Error: unknown flag: --project-sidecar-insertion
In the static manifest file /etc/kubernetes/manifests/kube-controller-manager.yaml we see the faulty flag:
...
containers:
- command:
- kube-controller-manager
- ...
- --project-sidecar-insertion
Since I am unsure if this is the correct course of action I made a backup before removing the flag:
$ cp kube-controller-manager.yaml ~/backup.yaml
After removing it and checking the pods in the kube-system namespace again, we can see that the pod is up now.
$ k get pods -n kube-system | grep controller
kube-controller-manager-controlplane 1/1 Running 0 19s
Looking at the pod logs everything seems clean now.
$ k logs -n kube-system kube-controller-manager-controlplane
I0418 13:56:44.001105 1 shared_informer.go:377] "Caches are synced"
I0418 13:56:44.002269 1 shared_informer.go:377] "Caches are synced"
I0418 13:56:44.004508 1 shared_informer.go:377] "Caches are synced"
I0418 13:56:44.010623 1 shared_informer.go:377] "Caches are synced"
I0418 13:56:44.011051 1 shared_informer.go:377] "Caches are synced"
I0418 13:56:44.011185 1 shared_informer.go:377] "Caches are synced"
I0418 13:56:44.023478 1 shared_informer.go:377] "Caches are synced"
I0418 13:56:44.023724 1 shared_informer.go:377] "Caches are synced"

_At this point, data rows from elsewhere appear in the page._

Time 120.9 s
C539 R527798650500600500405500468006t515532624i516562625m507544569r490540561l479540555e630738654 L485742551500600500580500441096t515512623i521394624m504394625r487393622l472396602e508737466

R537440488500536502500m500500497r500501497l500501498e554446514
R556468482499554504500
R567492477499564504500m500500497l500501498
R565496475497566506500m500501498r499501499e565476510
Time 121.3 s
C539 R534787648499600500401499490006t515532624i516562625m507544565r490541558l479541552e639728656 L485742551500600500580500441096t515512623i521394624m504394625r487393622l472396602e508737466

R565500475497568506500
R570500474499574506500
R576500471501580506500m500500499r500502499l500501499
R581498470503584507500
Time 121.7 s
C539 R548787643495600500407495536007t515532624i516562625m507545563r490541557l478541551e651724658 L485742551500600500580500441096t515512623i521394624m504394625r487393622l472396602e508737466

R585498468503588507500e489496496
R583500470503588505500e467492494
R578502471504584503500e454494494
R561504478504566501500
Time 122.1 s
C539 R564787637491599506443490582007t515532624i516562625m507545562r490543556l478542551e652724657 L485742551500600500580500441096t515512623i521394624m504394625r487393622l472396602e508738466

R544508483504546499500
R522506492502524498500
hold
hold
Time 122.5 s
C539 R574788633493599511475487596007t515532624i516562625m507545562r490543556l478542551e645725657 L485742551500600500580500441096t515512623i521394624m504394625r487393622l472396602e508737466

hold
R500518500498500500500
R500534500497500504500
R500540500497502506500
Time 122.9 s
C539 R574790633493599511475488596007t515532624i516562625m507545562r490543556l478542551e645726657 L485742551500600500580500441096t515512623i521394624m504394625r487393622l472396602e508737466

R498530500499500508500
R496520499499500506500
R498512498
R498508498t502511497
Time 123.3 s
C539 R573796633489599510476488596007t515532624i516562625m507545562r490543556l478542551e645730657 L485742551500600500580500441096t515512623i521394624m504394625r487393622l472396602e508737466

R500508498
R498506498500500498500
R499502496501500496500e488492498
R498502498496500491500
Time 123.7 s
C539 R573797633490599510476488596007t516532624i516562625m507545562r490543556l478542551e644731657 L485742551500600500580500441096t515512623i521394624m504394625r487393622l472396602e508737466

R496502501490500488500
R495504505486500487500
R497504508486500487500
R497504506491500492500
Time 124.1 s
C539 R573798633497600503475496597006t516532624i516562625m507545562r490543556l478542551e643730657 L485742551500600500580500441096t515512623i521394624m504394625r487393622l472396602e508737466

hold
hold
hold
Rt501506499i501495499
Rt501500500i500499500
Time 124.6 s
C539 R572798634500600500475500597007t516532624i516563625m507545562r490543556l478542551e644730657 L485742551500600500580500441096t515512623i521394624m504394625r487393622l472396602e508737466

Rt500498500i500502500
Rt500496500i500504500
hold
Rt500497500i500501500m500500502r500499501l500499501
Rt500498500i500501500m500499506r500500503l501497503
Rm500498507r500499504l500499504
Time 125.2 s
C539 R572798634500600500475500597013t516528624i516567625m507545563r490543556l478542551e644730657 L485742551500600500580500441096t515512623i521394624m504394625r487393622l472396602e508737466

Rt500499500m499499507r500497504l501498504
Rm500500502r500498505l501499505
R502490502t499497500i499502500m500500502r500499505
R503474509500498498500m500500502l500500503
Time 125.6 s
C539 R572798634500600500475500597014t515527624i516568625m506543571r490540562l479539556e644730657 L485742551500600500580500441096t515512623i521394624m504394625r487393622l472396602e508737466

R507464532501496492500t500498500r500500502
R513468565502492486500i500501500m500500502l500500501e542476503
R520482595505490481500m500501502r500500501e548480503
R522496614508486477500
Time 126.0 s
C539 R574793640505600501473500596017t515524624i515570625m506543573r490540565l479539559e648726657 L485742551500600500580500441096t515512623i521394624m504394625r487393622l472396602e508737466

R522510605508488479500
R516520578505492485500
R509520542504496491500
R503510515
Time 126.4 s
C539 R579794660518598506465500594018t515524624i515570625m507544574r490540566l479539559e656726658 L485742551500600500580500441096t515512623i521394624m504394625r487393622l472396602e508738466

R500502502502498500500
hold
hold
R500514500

I0418 13:56:44.040319 1 shared_informer.go:370] "Waiting for caches to sync"
I0418 13:56:44.141680 1 shared_informer.go:377] "Caches are synced"
I0418 13:56:44.229202 1 shared_informer.go:377] "Caches are synced"
I0418 13:56:44.229228 1 garbagecollector.go:166] "Garbage collector: all resource monitors have synced"
I0418 13:56:44.229237 1 garbagecollector.go:169] "Proceeding to collect garbage"
Learnings
- The controller manager is responsible for managing controllers. If it is not running the cluster state will drift from the desired state.